In der Renaissance, zwischen 1450 und 1600 nach Christus, wurde mehr über den griechischen Philosoph Aristoteles geschrieben als in allen vorangegangenen Jahrhunderten zusammen – und das, obwohl der 384 vor Christus geborene Aristoteles das Denken der christlichen, jüdischen und arabischen Welt seit der Antike maßgeblich geprägt hatte. Der Historiker Dr. Michael Engel geht diesem bisher wenig untersuchten Phänomen in seinem Projekt nach. „Ich möchte aufzeigen, wie die Popularität von Aristoteles kurz nach Erfindung des Buchdrucks explodierte – und vielleicht erste Hinweise auf das Ende seiner alles überragenden Stellung finden“, sagt Engel.
Denn mit Beginn der Neuzeit änderte sich die Denkweise von Forschenden grundlegend: Hatte Aristoteles noch versucht, das Wesen des Menschen oder der Natur in erster Linie durch reines Denken zu erfassen, begannen Wissenschaftler wie Nikolaus Kopernikus oder Galileo Galilei nun, Messungen oder Experimente zur Beantwortung ihrer Fragen durchzuführen. In italienischen Archiven wird Engel nach Originalquellen suchen und diese zusammen mit den bereits bekannten Quellen in einer Online-Datenbank zur Verfügung stellen.
Dr. Monique Liebers, Postdoktorandin am Institut für Pflanzenwissenschaften und Mikrobiologie: Wie können Nahrungspflanzen ertragreich bleiben, wenn sich das Klima verändert?
Die Weltbevölkerung wächst rasant – und mit ihr der Bedarf an Nahrungsmitteln. Doch der Klimawandel erschwert vielerorts den Anbau von Nahrungspflanzen. Beispielsweise tolerieren nicht alle Pflanzen einen Anstieg von Sonnenstunden: Starklicht kann die Zellbestandteile zerstören, in denen die für das Pflanzenwachstum entscheidende Photosynthese stattfindet. Die Folge sind Pflanzen, die weniger Biomasse produzieren und weniger Erträge bringen.

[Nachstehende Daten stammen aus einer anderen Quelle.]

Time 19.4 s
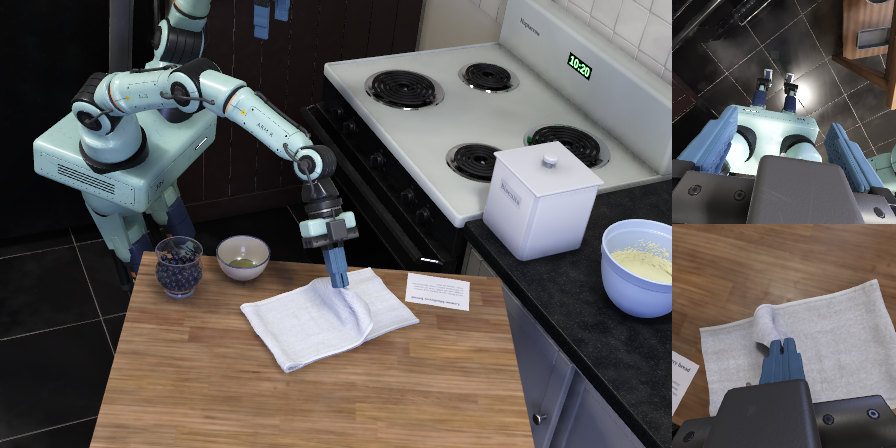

„Es gibt jedoch Eiweißstoffe, die Zellen helfen können, sich an eine vermehrte Sonneneinstrahlung anzupassen. Eines dieser Eiweiße ist das noch wenig erforschte Protein SCO4“, sagt die Biologin Dr. Monique Liebers. Sie will untersuchen, ob dieses Protein künftig bei einer Optimierung von Nutzpflanzen genutzt werden kann, um die Anbaugebiete von so wichtigen Pflanzen wie Weizen, Reis und Soja zu erweitern.
Dafür muss die Biologin herausfinden, wo das Protein in der Zelle vorkommt, was es genau bewirkt und mit welchen anderen Eiweißen es interagiert. Das ist ein aufwändiger Prozess: Sie muss das Protein vervielfältigen und einen Antikörper herstellen. Mithilfe des Antikörpers kann sie die Eiweißstoffe, die mit SCO4 interagieren, aus der Modelpflanze Acker-Schmalwand isolieren. Im Anschluss kann sie diese Interaktionspartner mittels verschiedener Analysemethoden identifizieren und bestätigen. „Wie gut sich meine Forschung auf Nahrungspflanzen übertragen lässt, kann ich noch nicht abschätzen“, so Dr. Liebers. Die Übertragung soll erst Teil eines DFG-Projekts sein, das sie 2021 beantragen will.